Rowe stared at him intensely, as if trying to pry her way inside his head, then she finally looked at Riley and Pip proper.
Her eyes narrowed. She nodded to Nyxen and Pip.
“You two can come in.” Then, to Riley, “Your rat’s not coming in, so you either dump him in the refuse heap he came from, or you’re waiting outside. ”
Riley stared at her, a flash of heat in her ears. “Excuse me?” she asked.
“You heard me.”
That was bullshit. Patch could behave. And he didn’t come from a refuse heap.
And he had feelings. Riley narrowed her eyes right back at Rowe, just barely keeping her temper in check.
For Nyxen’s sake, because he’d said this asshole was a friend.
“I didn’t want to come in anyway. Clearly you don’t know anything useful.
” With that, she took herself and Patch out of Rowe’s sight.
She didn’t know how Kittredge picked her friends, but she clearly had terrible taste.

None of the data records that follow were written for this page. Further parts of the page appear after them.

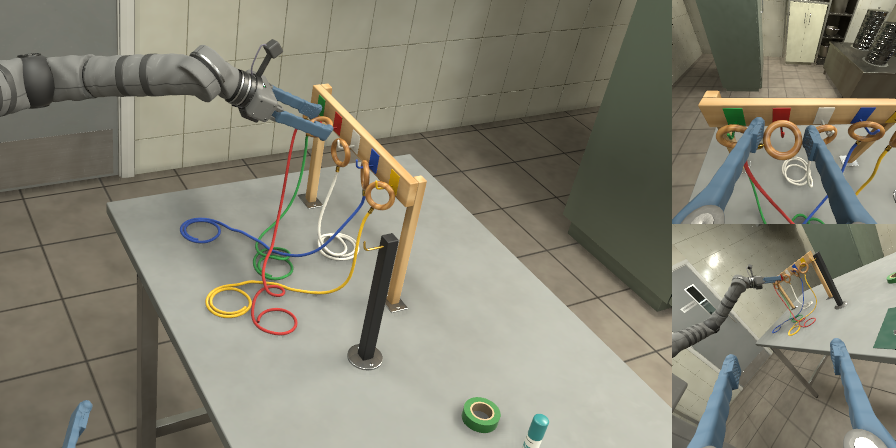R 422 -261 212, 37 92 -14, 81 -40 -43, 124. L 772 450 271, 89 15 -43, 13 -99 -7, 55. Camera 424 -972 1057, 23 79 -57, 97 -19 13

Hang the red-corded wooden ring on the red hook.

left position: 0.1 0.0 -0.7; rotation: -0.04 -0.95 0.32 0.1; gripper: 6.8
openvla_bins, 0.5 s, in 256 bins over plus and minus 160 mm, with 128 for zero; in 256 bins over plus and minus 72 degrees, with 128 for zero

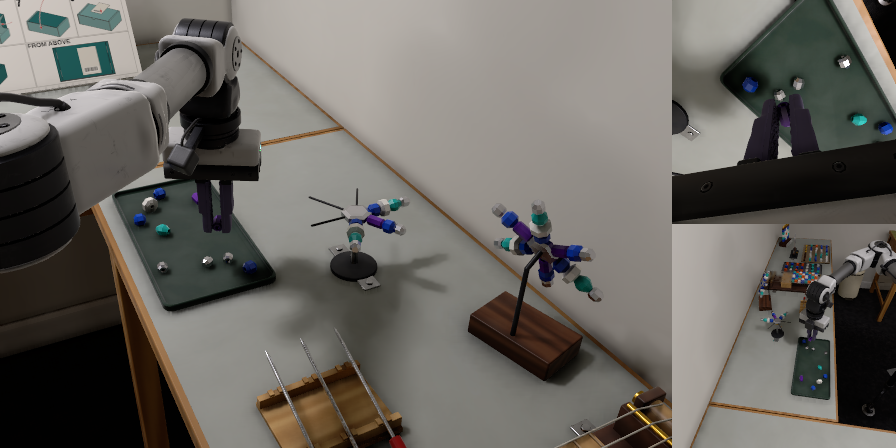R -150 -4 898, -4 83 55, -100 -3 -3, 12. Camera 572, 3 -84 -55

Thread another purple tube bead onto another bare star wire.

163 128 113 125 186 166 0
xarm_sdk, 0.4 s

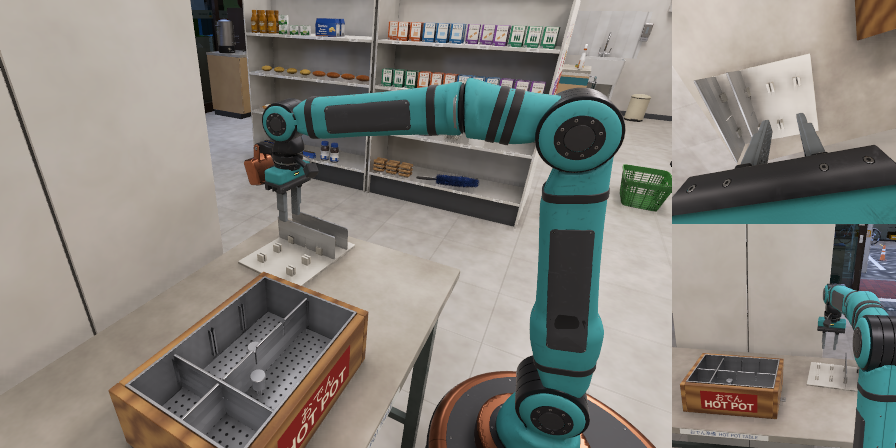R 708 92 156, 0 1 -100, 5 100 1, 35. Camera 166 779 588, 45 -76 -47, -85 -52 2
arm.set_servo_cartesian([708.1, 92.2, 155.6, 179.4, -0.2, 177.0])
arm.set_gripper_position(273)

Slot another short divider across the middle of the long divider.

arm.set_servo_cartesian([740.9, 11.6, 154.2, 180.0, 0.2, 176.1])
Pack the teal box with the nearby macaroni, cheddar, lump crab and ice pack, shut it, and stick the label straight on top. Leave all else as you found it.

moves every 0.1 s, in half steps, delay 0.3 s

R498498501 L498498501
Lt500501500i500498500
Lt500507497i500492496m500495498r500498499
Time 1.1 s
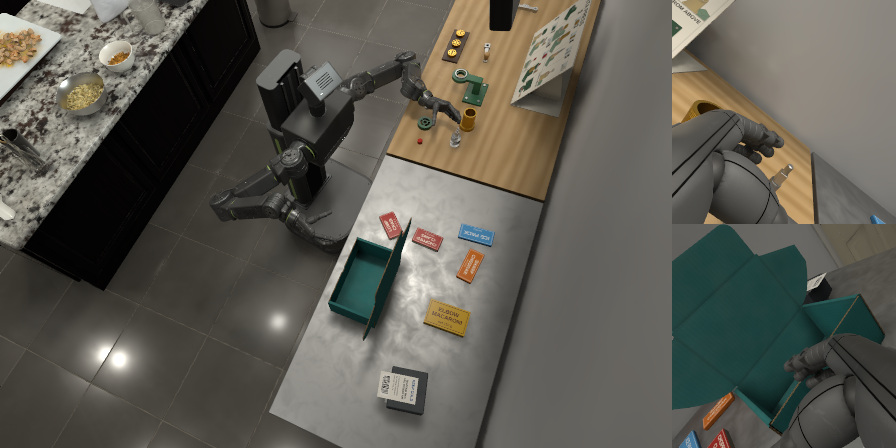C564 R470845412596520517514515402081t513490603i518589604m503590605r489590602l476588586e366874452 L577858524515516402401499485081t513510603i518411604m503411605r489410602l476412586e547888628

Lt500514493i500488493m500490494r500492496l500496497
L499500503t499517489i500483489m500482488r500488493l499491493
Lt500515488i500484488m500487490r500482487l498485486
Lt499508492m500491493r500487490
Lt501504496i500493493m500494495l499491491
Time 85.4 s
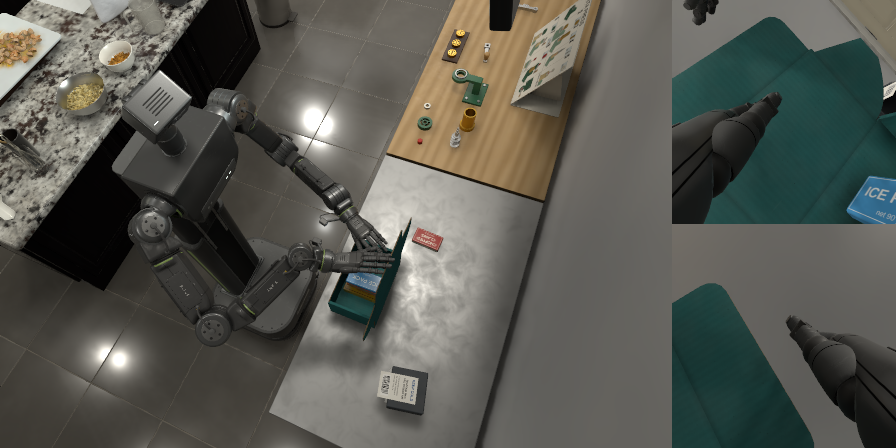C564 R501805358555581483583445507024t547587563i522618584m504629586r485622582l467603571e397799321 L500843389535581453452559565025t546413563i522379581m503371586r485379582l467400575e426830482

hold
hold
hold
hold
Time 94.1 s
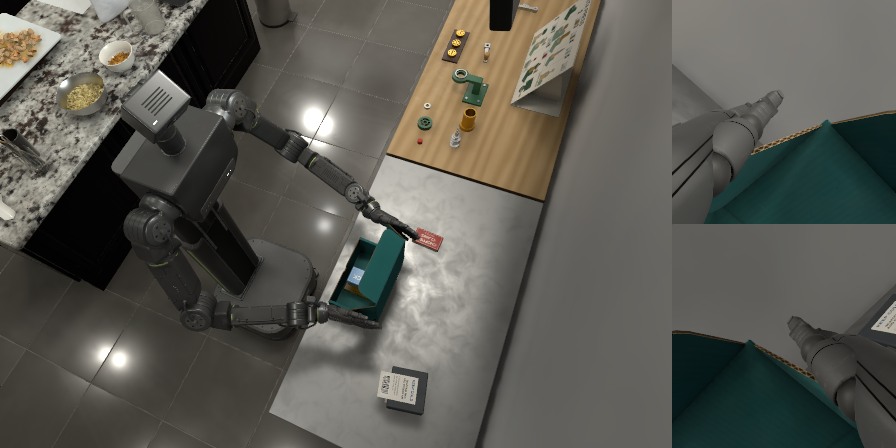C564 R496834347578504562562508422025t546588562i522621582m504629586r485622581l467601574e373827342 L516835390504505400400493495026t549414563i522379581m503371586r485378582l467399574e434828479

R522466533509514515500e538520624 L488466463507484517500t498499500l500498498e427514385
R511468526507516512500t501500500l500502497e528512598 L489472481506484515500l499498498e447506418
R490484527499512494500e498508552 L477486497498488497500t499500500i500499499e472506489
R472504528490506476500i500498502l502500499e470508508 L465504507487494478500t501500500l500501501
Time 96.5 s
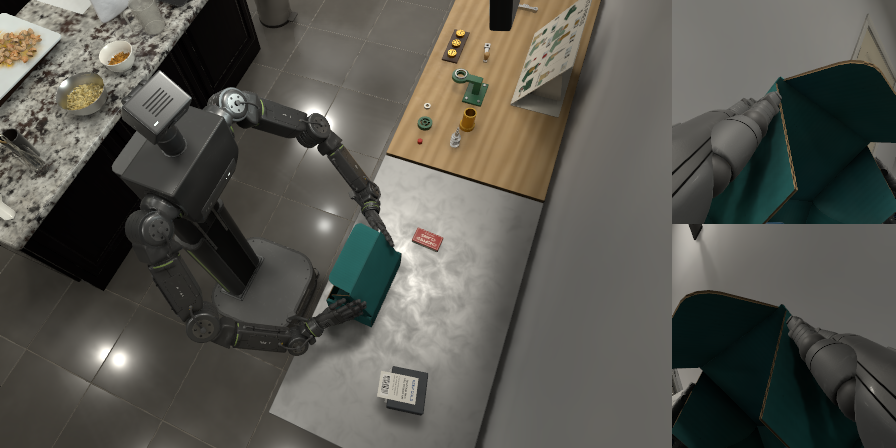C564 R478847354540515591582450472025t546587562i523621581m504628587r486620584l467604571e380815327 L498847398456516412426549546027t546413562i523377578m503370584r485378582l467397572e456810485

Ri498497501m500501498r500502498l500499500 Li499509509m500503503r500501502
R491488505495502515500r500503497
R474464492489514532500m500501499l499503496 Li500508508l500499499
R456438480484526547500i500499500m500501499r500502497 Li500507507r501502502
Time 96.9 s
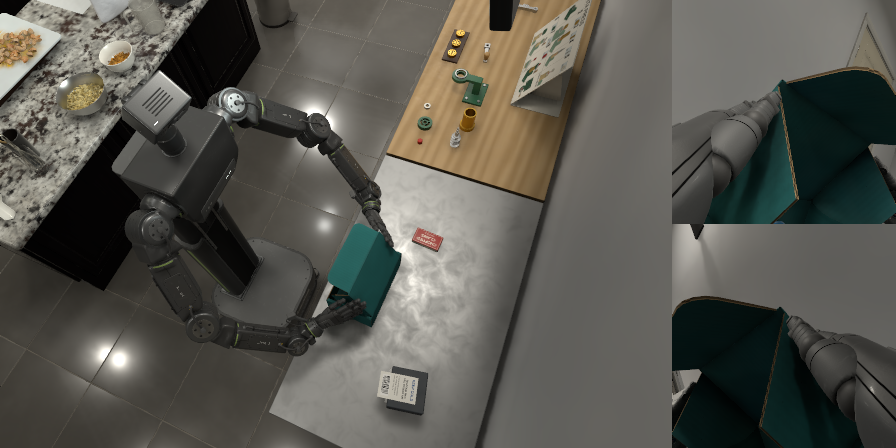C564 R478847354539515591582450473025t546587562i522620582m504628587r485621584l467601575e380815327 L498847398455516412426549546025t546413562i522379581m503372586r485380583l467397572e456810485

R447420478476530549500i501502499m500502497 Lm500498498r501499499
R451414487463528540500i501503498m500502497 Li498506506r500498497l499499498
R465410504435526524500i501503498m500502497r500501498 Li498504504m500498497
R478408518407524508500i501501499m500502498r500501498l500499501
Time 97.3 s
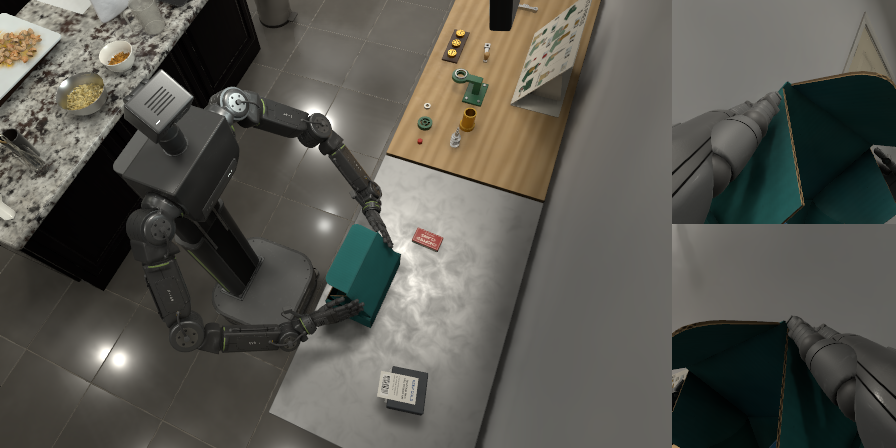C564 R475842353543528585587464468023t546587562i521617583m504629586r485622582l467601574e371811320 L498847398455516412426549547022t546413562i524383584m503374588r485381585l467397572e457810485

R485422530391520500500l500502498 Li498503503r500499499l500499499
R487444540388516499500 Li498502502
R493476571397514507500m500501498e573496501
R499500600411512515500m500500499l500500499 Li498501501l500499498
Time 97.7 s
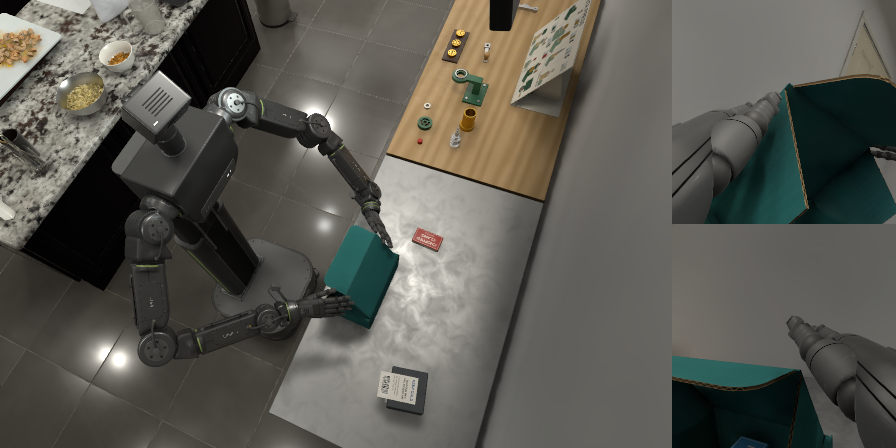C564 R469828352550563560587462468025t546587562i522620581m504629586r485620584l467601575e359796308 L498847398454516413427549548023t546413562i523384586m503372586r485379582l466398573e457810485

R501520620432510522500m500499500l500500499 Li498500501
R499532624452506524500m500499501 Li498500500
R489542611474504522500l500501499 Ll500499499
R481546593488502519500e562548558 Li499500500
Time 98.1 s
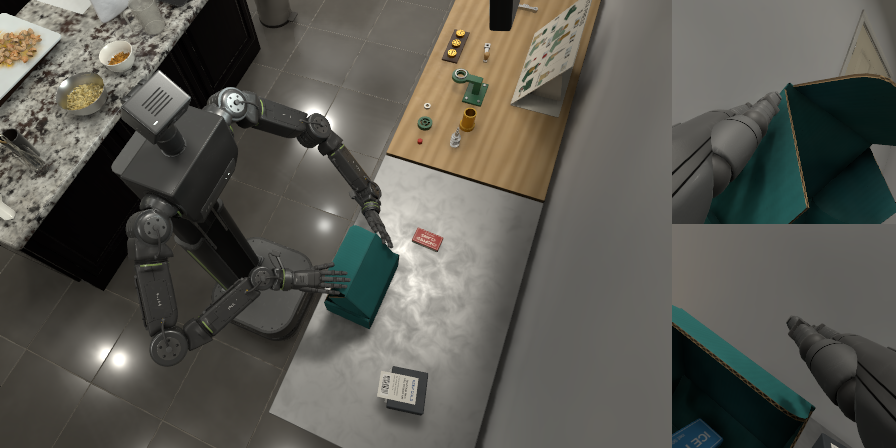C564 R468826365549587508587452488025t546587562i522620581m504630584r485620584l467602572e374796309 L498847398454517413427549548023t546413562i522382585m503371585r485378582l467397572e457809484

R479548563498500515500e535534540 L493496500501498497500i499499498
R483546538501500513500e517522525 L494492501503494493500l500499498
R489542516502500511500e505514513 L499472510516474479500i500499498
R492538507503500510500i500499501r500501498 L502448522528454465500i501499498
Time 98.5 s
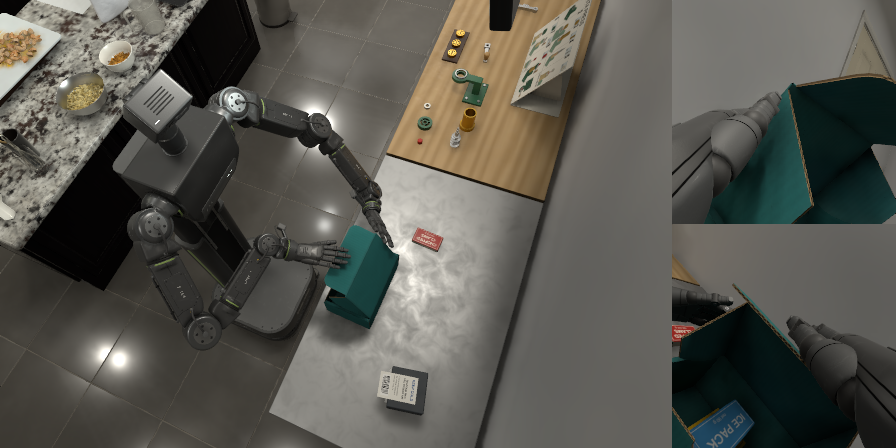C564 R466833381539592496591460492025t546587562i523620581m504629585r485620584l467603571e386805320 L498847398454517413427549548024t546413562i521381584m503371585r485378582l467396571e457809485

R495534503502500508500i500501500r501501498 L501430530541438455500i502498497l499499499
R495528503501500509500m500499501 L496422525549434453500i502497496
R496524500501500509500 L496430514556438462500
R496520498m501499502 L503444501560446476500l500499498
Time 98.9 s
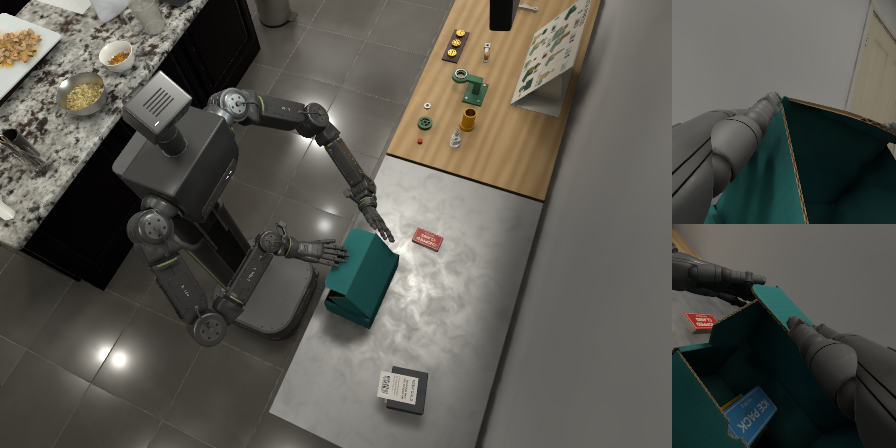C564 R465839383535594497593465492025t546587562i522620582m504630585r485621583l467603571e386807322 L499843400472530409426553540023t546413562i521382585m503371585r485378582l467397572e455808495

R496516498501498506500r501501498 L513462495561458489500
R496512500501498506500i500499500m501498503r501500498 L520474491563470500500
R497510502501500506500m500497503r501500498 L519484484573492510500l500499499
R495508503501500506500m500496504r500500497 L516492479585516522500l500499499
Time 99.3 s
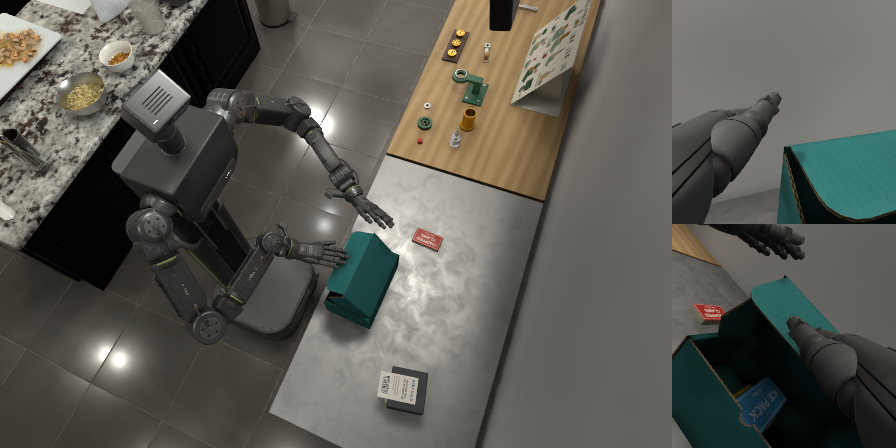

Riley stomped away in such a huff that she didn’t hear the slap of feet in her wake until Pip’s shout cut through the anger roiling in her ears. “Riley! Wait up!”
Riley slowed her pace, though she didn’t stop walking. She was too annoyed to stand still.
Pip breathed heavily as he tried to keep up with her. “I’m sorry she talked to you like that,” he said, trying to catch her eye. “Patch is very cute. She was rude.”
“She was,” Riley agreed with him, and she was surprised by the sour note in her voice. She used to be better than this at hiding her feelings. Other people looking at her and Patch like they were the dirt beneath their shoes didn’t use to bother her like this.
Pip nodded eagerly, a curl of hair falling in his eyes. He huffed it away without breaking pace. “She sucked. So I refused to go in, too. No one picks on Patch, yeah? Not even Kit’s girlfriend.”
Riley’s steps faltered at that, before she moved on. Terrible taste in partners, then.
“The whole place was stinky anyway, and you’re right, she doesn’t seem to know anything. But I might know someone who does!”
Riley finally stopped walking, and she turned to face Pip properly. “You do?”